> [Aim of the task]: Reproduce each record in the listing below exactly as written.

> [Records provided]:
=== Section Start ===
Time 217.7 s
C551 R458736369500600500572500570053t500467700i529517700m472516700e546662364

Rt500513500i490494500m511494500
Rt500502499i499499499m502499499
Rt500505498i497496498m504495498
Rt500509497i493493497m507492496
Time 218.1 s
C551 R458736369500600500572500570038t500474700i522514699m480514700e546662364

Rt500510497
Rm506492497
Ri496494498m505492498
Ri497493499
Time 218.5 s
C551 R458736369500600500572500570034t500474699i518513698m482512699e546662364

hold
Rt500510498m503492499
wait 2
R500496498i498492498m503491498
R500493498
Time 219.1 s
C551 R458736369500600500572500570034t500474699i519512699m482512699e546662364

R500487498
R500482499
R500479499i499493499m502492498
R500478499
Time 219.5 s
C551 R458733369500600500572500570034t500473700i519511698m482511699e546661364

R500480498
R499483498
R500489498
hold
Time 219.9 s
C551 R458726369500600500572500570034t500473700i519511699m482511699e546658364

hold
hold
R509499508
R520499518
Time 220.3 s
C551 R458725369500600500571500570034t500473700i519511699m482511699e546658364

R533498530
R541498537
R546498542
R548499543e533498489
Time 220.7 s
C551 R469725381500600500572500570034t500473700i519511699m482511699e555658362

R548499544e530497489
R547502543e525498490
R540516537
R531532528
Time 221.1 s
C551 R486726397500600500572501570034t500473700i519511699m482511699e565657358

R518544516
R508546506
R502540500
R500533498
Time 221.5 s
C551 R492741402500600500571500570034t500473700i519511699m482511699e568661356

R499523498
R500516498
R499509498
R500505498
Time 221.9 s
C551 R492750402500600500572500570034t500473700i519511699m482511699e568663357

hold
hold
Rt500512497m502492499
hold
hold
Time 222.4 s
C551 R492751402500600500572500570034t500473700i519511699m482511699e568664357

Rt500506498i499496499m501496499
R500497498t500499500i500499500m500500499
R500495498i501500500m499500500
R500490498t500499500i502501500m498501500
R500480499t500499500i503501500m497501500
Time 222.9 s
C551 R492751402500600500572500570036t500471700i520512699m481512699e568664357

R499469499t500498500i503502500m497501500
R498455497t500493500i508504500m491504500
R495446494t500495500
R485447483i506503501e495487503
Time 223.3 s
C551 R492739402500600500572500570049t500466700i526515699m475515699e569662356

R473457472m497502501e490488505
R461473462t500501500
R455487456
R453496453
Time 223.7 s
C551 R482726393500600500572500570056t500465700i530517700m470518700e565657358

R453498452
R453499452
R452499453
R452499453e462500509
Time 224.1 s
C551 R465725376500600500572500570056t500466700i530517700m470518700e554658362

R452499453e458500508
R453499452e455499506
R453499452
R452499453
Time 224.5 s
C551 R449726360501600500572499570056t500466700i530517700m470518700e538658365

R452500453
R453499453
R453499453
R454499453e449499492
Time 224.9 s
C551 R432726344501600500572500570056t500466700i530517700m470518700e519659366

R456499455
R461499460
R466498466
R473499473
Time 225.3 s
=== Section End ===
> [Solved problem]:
Time 217.7 s
C551 R458736369500600500572500570053t500467700i529517700m472516700e546662364

Rt500513500i490494500m511494500
Rt500502499i499499499m502499499
Rt500505498i497496498m504495498
Rt500509497i493493497m507492496
Time 218.1 s
C551 R458736369500600500572500570038t500474700i522514699m480514700e546662364

Rt500510497
Rm506492497
Ri496494498m505492498
Ri497493499
Time 218.5 s
C551 R458736369500600500572500570034t500474699i518513698m482512699e546662364

hold
Rt500510498m503492499
wait 2
R500496498i498492498m503491498
R500493498
Time 219.1 s
C551 R458736369500600500572500570034t500474699i519512699m482512699e546662364

R500487498
R500482499
R500479499i499493499m502492498
R500478499
Time 219.5 s
C551 R458733369500600500572500570034t500473700i519511698m482511699e546661364

R500480498
R499483498
R500489498
hold
Time 219.9 s
C551 R458726369500600500572500570034t500473700i519511699m482511699e546658364

hold
hold
R509499508
R520499518
Time 220.3 s
C551 R458725369500600500571500570034t500473700i519511699m482511699e546658364

R533498530
R541498537
R546498542
R548499543e533498489
Time 220.7 s
C551 R469725381500600500572500570034t500473700i519511699m482511699e555658362

R548499544e530497489
R547502543e525498490
R540516537
R531532528
Time 221.1 s
C551 R486726397500600500572501570034t500473700i519511699m482511699e565657358

R518544516
R508546506
R502540500
R500533498
Time 221.5 s
C551 R492741402500600500571500570034t500473700i519511699m482511699e568661356

R499523498
R500516498
R499509498
R500505498
Time 221.9 s
C551 R492750402500600500572500570034t500473700i519511699m482511699e568663357

hold
hold
Rt500512497m502492499
hold
hold
Time 222.4 s
C551 R492751402500600500572500570034t500473700i519511699m482511699e568664357

Rt500506498i499496499m501496499
R500497498t500499500i500499500m500500499
R500495498i501500500m499500500
R500490498t500499500i502501500m498501500
R500480499t500499500i503501500m497501500
Time 222.9 s
C551 R492751402500600500572500570036t500471700i520512699m481512699e568664357

R499469499t500498500i503502500m497501500
R498455497t500493500i508504500m491504500
R495446494t500495500
R485447483i506503501e495487503
Time 223.3 s
C551 R492739402500600500572500570049t500466700i526515699m475515699e569662356

R473457472m497502501e490488505
R461473462t500501500
R455487456
R453496453
Time 223.7 s
C551 R482726393500600500572500570056t500465700i530517700m470518700e565657358

R453498452
R453499452
R452499453
R452499453e462500509
Time 224.1 s
C551 R465725376500600500572500570056t500466700i530517700m470518700e554658362

R452499453e458500508
R453499452e455499506
R453499452
R452499453
Time 224.5 s
C551 R449726360501600500572499570056t500466700i530517700m470518700e538658365

R452500453
R453499453
R453499453
R454499453e449499492
Time 224.9 s
C551 R432726344501600500572500570056t500466700i530517700m470518700e519659366

R456499455
R461499460
R466498466
R473499473
Time 225.3 s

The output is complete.